Petimani E. is 29 and single with no children. She is starting a business venture, selling pancakes (fried flour pancakes flavored with lemon or coconut jam). Petimani needs a loan of WST $1000 to buy flour, flavoring, sugar, and plastic bags. She plans to use the earnings from her business (estimated to be 195 tala or US $81 per week) to improve/expand the business.
In 2009, Petimani joined SPBD. This is her 1st loan with SPBD. SPBD's loans are Petimani's only access to capital because she was never able to qualify for a loan with traditional banks.
The following social metrics for Petimani E. are provided by SPBD*:
Overall Social Metric Score: 1.5 out of 3
Level of Education: 1.89 out of 3
Level of total Household Income: 1.66 out of 3
Quality of Household Assets: 2.1 out of 3
*SPBD measures the living conditions of each of its borrowers to track her loan progress. The overall social metric score, provided by SPBD, is based upon a number of factors, such as the condition of the house/household assets, health, education, income level, and family reputation. A higher number represents a higher score. For example, a ""3 out of 3"" on education would mean that the borrower has graduated from university; a ""2 out of 3"" = secondary/high-school, and a ""1 out of 3"" would mean that the borrower is uneducated.
In 2000, Greg Casagrande founded SPBD and since then, it has expanded from the main island of Upolu in Samoa to Savaii, as well as Tonga. SPBD's philosophy of lending is based upon the Grameen Bank lending method.
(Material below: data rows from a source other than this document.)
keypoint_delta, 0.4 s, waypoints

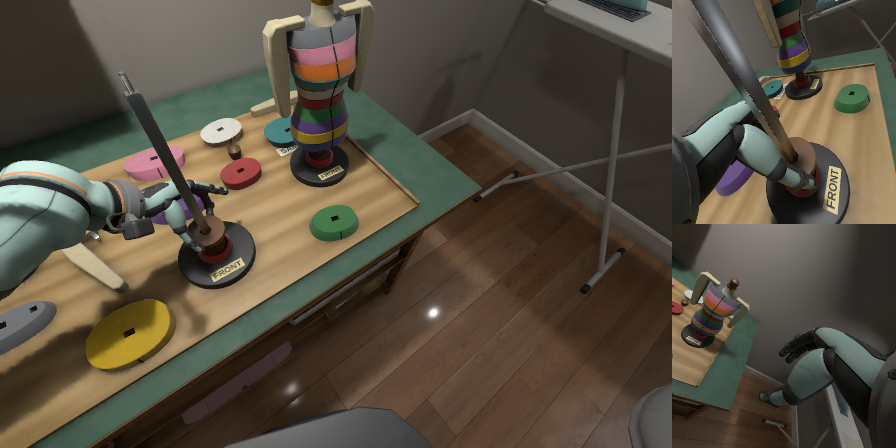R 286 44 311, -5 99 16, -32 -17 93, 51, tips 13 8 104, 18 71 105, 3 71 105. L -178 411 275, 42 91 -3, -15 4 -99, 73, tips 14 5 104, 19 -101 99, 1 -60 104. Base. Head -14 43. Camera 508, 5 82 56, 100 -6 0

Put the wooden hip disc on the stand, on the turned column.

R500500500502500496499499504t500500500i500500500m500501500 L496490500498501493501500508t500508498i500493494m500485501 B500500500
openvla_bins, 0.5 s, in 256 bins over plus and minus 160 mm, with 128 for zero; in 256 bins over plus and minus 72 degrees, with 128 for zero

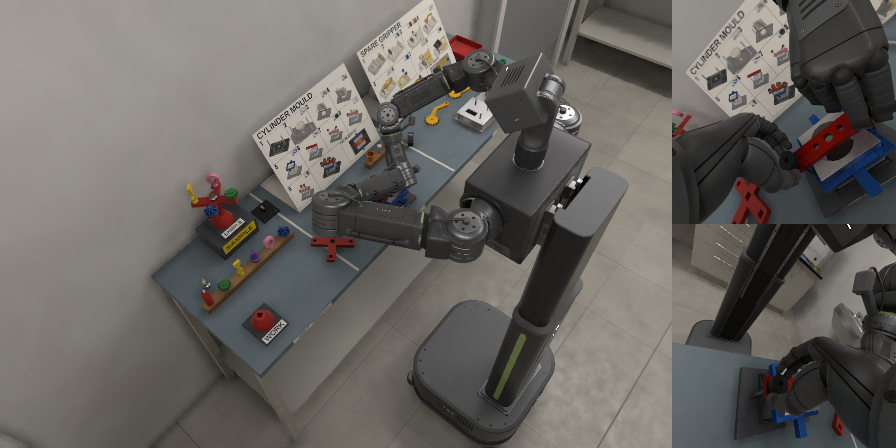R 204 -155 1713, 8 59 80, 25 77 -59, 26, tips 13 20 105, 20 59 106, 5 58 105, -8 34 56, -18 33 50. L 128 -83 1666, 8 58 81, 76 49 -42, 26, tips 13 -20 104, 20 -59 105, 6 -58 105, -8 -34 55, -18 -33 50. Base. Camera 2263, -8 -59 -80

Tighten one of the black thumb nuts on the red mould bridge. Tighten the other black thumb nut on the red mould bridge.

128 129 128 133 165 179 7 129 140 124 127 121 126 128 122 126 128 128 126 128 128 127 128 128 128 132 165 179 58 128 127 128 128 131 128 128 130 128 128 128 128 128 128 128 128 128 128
South Pacific Business Development (SPBD) improves conditions for families living in poverty by providing accessible credit, training, and guidance to help them start, grow and maintain micro-businesses, build assets, finance home improvements, and afford to educate their children. 99% of SPBD’s loans go to women, who can borrow in groups to guarantee one another rather than put up collateral.